As a sauropod, Uberabatitan would have been a large, quadrupedal herbivore with a long neck. It has been estimated that Uberabatitan ribeiroi could reach a length of 26 m, although most known specimens are of much smaller individuals.

Although the skull of Uberabatitan is unknown, it may belong to a clade of titanosaurs that were characterized by a broad, squared-off snout. The teeth possibly referable to Uberabatitan are slender and chisel-like, as in other titanosaurs.

As in many other sauropods, Uberabatitan had hyper-elongate cervical ribs, much of the length of which was formed by ossified tendons.
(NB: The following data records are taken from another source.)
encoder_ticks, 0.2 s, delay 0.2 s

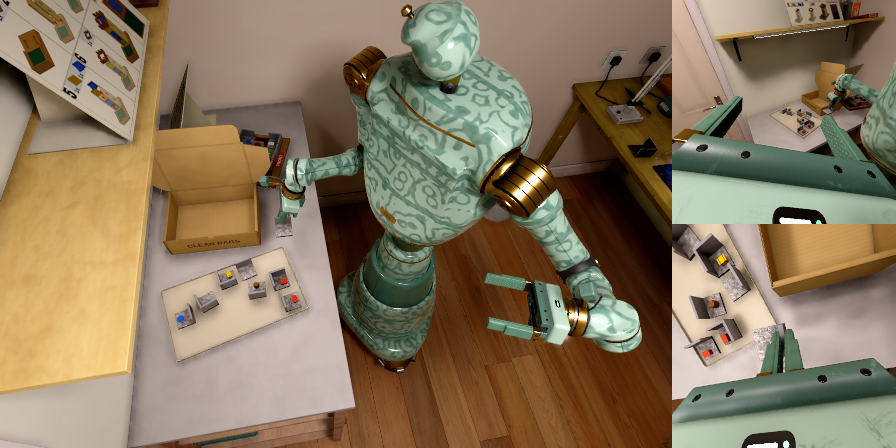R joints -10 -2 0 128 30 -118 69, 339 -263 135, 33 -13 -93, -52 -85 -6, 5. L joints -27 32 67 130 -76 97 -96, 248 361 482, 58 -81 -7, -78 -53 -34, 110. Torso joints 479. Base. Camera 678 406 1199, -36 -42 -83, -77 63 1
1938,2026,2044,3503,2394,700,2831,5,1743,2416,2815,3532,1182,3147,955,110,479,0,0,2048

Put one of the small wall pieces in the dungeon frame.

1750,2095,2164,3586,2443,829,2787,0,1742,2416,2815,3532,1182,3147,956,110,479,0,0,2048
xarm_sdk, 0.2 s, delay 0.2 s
The tibia and fibula of Uberabatitan exhibit some taxonomically significant traits. The tibia has a robust lateral protuberance that articulates with a medial knob on the fibula, which is an autapomorphy of Uberabatitan ribeiroi. As in Laplatasaurus, but unlike most titanosaurs, there is a concave surface behind the lateral tuberosity of the fibula.

==Classification==
Phylogenetic position of Uberabatitan in an analysis by Silva and colleagues in 2019:

Possible close relatives of Uberabatitan include Laplatasaurus and Brasilotitan. Gallina and Otero recovered Laplatasaurus as the sister taxon of Uberabatitan in an analysis that did not include Brasilotitan. Navarro and colleagues and Filippi and colleagues have recovered Brasilotitan as the sister taxon of Uberabatitan in analyses that did not include Laplatasaurus. Silva and colleagues regarded a close relationship between Uberabatitan and Brasilotitan "possible"; their analysis recovered a polytomy of Brasilotitan, Uberabatitan, and a clade containing other members of Aeolosaurini. In an analysis that included neither Laplatasaurus nor Brasilotitan, Uberabatitan was recovered as a member of Aeolosaurini most closely related to Bravasaurus, Gondwanatitan, and Trigonosaurus.

==Paleobiology==
Uberabatitan, like other sauropods, underwent rapid, uninterrupted growth early in life. Individuals closer to maturity would have transitioned to cyclical growth, with periodic slowdowns in their growth rate.